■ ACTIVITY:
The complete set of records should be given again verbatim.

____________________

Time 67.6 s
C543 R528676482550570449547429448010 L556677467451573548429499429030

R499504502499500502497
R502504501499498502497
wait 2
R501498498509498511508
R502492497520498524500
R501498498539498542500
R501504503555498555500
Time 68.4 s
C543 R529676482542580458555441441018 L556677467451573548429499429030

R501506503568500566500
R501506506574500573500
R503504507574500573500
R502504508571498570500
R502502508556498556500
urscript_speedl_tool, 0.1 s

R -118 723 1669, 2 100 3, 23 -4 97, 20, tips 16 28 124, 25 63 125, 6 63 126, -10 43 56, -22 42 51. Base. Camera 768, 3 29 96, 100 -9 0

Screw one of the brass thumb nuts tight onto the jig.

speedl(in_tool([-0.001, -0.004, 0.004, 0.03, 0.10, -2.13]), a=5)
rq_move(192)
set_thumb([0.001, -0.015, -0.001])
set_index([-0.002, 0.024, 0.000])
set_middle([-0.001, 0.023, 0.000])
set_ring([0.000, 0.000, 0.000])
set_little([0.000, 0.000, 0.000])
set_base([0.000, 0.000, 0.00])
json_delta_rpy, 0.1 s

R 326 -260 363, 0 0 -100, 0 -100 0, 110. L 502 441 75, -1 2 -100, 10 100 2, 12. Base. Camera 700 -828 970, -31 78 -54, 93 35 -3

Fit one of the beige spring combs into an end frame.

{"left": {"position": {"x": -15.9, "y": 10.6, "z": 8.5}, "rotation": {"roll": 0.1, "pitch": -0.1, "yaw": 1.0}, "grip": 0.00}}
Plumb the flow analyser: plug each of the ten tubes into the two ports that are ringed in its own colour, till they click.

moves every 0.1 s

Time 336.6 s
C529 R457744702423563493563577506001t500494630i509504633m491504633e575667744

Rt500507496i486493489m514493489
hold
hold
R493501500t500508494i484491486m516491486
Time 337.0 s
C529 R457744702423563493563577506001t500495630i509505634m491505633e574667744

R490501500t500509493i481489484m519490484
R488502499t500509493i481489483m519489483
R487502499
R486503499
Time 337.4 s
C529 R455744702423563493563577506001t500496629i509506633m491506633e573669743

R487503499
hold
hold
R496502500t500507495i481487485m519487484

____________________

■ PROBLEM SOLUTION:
Time 67.6 s
C543 R528676482550570449547429448010 L556677467451573548429499429030

R499504502499500502497
R502504501499498502497
wait 2
R501498498509498511508
R502492497520498524500
R501498498539498542500
R501504503555498555500
Time 68.4 s
C543 R529676482542580458555441441018 L556677467451573548429499429030

R501506503568500566500
R501506506574500573500
R503504507574500573500
R502504508571498570500
R502502508556498556500
urscript_speedl_tool, 0.1 s

R -118 723 1669, 2 100 3, 23 -4 97, 20, tips 16 28 124, 25 63 125, 6 63 126, -10 43 56, -22 42 51. Base. Camera 768, 3 29 96, 100 -9 0

Screw one of the brass thumb nuts tight onto the jig.

speedl(in_tool([-0.001, -0.004, 0.004, 0.03, 0.10, -2.13]), a=5)
rq_move(192)
set_thumb([0.001, -0.015, -0.001])
set_index([-0.002, 0.024, 0.000])
set_middle([-0.001, 0.023, 0.000])
set_ring([0.000, 0.000, 0.000])
set_little([0.000, 0.000, 0.000])
set_base([0.000, 0.000, 0.00])
json_delta_rpy, 0.1 s

R 326 -260 363, 0 0 -100, 0 -100 0, 110. L 502 441 75, -1 2 -100, 10 100 2, 12. Base. Camera 700 -828 970, -31 78 -54, 93 35 -3

Fit one of the beige spring combs into an end frame.

{"left": {"position": {"x": -15.9, "y": 10.6, "z": 8.5}, "rotation": {"roll": 0.1, "pitch": -0.1, "yaw": 1.0}, "grip": 0.00}}
Plumb the flow analyser: plug each of the ten tubes into the two ports that are ringed in its own colour, till they click.

moves every 0.1 s

Time 336.6 s
C529 R457744702423563493563577506001t500494630i509504633m491504633e575667744

Rt500507496i486493489m514493489
hold
hold
R493501500t500508494i484491486m516491486
Time 337.0 s
C529 R457744702423563493563577506001t500495630i509505634m491505633e574667744

R490501500t500509493i481489484m519490484
R488502499t500509493i481489483m519489483
R487502499
R486503499
Time 337.4 s
C529 R455744702423563493563577506001t500496629i509506633m491506633e573669743

R487503499
hold
hold
R496502500t500507495i481487485m519487484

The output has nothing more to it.